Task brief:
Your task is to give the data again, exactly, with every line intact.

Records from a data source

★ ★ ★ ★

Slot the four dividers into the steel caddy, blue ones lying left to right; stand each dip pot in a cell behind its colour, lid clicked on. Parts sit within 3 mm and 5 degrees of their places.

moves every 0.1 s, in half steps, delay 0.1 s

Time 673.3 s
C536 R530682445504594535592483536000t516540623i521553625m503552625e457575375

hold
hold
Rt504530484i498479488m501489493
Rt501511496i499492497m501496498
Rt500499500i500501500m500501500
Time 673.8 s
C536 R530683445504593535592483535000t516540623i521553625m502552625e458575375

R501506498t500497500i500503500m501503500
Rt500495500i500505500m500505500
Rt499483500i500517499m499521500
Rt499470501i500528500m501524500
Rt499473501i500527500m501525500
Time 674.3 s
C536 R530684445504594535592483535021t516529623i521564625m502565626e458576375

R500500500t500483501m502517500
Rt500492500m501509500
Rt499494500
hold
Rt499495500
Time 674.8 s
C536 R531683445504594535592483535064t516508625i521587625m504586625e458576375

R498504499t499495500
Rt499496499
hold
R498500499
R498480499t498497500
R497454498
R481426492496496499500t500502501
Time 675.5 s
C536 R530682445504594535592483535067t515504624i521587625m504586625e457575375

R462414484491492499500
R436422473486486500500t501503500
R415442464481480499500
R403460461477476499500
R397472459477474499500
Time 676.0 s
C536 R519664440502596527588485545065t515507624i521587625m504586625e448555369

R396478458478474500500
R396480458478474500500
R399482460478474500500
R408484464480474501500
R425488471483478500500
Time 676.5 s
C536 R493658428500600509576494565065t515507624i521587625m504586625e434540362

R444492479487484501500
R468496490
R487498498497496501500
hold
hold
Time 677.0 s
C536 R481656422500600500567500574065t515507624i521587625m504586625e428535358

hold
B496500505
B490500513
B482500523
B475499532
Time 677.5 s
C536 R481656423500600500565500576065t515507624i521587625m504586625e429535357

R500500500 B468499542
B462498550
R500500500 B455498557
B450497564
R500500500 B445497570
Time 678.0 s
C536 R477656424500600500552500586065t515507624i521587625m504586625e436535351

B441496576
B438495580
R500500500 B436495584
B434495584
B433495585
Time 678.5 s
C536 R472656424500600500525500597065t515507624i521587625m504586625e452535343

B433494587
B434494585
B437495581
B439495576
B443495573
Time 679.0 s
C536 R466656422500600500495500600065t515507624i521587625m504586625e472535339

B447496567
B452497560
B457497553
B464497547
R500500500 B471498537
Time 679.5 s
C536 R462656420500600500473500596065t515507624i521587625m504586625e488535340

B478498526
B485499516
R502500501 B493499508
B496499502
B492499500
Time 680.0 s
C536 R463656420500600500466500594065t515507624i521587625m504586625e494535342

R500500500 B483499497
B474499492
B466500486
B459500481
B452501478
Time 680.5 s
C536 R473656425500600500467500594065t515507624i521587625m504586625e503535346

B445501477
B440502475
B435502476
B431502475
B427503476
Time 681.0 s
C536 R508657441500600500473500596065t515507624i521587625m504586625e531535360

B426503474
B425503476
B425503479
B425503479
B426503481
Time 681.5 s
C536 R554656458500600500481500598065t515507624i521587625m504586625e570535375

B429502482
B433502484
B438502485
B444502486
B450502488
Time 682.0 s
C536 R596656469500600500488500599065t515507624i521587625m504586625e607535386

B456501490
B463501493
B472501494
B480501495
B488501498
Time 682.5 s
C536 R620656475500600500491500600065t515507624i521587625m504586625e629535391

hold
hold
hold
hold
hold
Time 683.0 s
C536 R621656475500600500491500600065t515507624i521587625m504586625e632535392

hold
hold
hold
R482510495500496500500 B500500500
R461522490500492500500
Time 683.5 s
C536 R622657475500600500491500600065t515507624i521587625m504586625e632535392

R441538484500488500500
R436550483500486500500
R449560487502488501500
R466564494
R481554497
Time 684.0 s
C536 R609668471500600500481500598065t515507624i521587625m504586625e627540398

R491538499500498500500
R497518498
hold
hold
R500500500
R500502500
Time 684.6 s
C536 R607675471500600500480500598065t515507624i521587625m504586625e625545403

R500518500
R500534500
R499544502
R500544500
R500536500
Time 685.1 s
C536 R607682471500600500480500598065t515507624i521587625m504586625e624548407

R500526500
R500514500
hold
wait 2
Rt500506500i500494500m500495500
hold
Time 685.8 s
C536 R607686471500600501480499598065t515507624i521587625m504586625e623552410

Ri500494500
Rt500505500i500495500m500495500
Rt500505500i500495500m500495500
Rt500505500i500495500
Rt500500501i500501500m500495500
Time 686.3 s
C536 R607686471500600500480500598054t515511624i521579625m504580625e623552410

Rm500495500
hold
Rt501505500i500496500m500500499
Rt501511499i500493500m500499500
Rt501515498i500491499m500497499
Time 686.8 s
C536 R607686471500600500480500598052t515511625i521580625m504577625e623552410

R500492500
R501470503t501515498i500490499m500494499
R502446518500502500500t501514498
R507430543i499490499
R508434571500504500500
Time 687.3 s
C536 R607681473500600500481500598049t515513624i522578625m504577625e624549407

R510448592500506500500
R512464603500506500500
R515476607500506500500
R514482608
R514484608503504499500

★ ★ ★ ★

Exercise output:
Slot the four dividers into the steel caddy, blue ones lying left to right; stand each dip pot in a cell behind its colour, lid clicked on. Parts sit within 3 mm and 5 degrees of their places.

moves every 0.1 s, in half steps, delay 0.1 s

Time 673.3 s
C536 R530682445504594535592483536000t516540623i521553625m503552625e457575375

hold
hold
Rt504530484i498479488m501489493
Rt501511496i499492497m501496498
Rt500499500i500501500m500501500
Time 673.8 s
C536 R530683445504593535592483535000t516540623i521553625m502552625e458575375

R501506498t500497500i500503500m501503500
Rt500495500i500505500m500505500
Rt499483500i500517499m499521500
Rt499470501i500528500m501524500
Rt499473501i500527500m501525500
Time 674.3 s
C536 R530684445504594535592483535021t516529623i521564625m502565626e458576375

R500500500t500483501m502517500
Rt500492500m501509500
Rt499494500
hold
Rt499495500
Time 674.8 s
C536 R531683445504594535592483535064t516508625i521587625m504586625e458576375

R498504499t499495500
Rt499496499
hold
R498500499
R498480499t498497500
R497454498
R481426492496496499500t500502501
Time 675.5 s
C536 R530682445504594535592483535067t515504624i521587625m504586625e457575375

R462414484491492499500
R436422473486486500500t501503500
R415442464481480499500
R403460461477476499500
R397472459477474499500
Time 676.0 s
C536 R519664440502596527588485545065t515507624i521587625m504586625e448555369

R396478458478474500500
R396480458478474500500
R399482460478474500500
R408484464480474501500
R425488471483478500500
Time 676.5 s
C536 R493658428500600509576494565065t515507624i521587625m504586625e434540362

R444492479487484501500
R468496490
R487498498497496501500
hold
hold
Time 677.0 s
C536 R481656422500600500567500574065t515507624i521587625m504586625e428535358

hold
B496500505
B490500513
B482500523
B475499532
Time 677.5 s
C536 R481656423500600500565500576065t515507624i521587625m504586625e429535357

R500500500 B468499542
B462498550
R500500500 B455498557
B450497564
R500500500 B445497570
Time 678.0 s
C536 R477656424500600500552500586065t515507624i521587625m504586625e436535351

B441496576
B438495580
R500500500 B436495584
B434495584
B433495585
Time 678.5 s
C536 R472656424500600500525500597065t515507624i521587625m504586625e452535343

B433494587
B434494585
B437495581
B439495576
B443495573
Time 679.0 s
C536 R466656422500600500495500600065t515507624i521587625m504586625e472535339

B447496567
B452497560
B457497553
B464497547
R500500500 B471498537
Time 679.5 s
C536 R462656420500600500473500596065t515507624i521587625m504586625e488535340

B478498526
B485499516
R502500501 B493499508
B496499502
B492499500
Time 680.0 s
C536 R463656420500600500466500594065t515507624i521587625m504586625e494535342

R500500500 B483499497
B474499492
B466500486
B459500481
B452501478
Time 680.5 s
C536 R473656425500600500467500594065t515507624i521587625m504586625e503535346

B445501477
B440502475
B435502476
B431502475
B427503476
Time 681.0 s
C536 R508657441500600500473500596065t515507624i521587625m504586625e531535360

B426503474
B425503476
B425503479
B425503479
B426503481
Time 681.5 s
C536 R554656458500600500481500598065t515507624i521587625m504586625e570535375

B429502482
B433502484
B438502485
B444502486
B450502488
Time 682.0 s
C536 R596656469500600500488500599065t515507624i521587625m504586625e607535386

B456501490
B463501493
B472501494
B480501495
B488501498
Time 682.5 s
C536 R620656475500600500491500600065t515507624i521587625m504586625e629535391

hold
hold
hold
hold
hold
Time 683.0 s
C536 R621656475500600500491500600065t515507624i521587625m504586625e632535392

hold
hold
hold
R482510495500496500500 B500500500
R461522490500492500500
Time 683.5 s
C536 R622657475500600500491500600065t515507624i521587625m504586625e632535392

R441538484500488500500
R436550483500486500500
R449560487502488501500
R466564494
R481554497
Time 684.0 s
C536 R609668471500600500481500598065t515507624i521587625m504586625e627540398

R491538499500498500500
R497518498
hold
hold
R500500500
R500502500
Time 684.6 s
C536 R607675471500600500480500598065t515507624i521587625m504586625e625545403

R500518500
R500534500
R499544502
R500544500
R500536500
Time 685.1 s
C536 R607682471500600500480500598065t515507624i521587625m504586625e624548407

R500526500
R500514500
hold
wait 2
Rt500506500i500494500m500495500
hold
Time 685.8 s
C536 R607686471500600501480499598065t515507624i521587625m504586625e623552410

Ri500494500
Rt500505500i500495500m500495500
Rt500505500i500495500m500495500
Rt500505500i500495500
Rt500500501i500501500m500495500
Time 686.3 s
C536 R607686471500600500480500598054t515511624i521579625m504580625e623552410

Rm500495500
hold
Rt501505500i500496500m500500499
Rt501511499i500493500m500499500
Rt501515498i500491499m500497499
Time 686.8 s
C536 R607686471500600500480500598052t515511625i521580625m504577625e623552410

R500492500
R501470503t501515498i500490499m500494499
R502446518500502500500t501514498
R507430543i499490499
R508434571500504500500
Time 687.3 s
C536 R607681473500600500481500598049t515513624i522578625m504577625e624549407

R510448592500506500500
R512464603500506500500
R515476607500506500500
R514482608
R514484608503504499500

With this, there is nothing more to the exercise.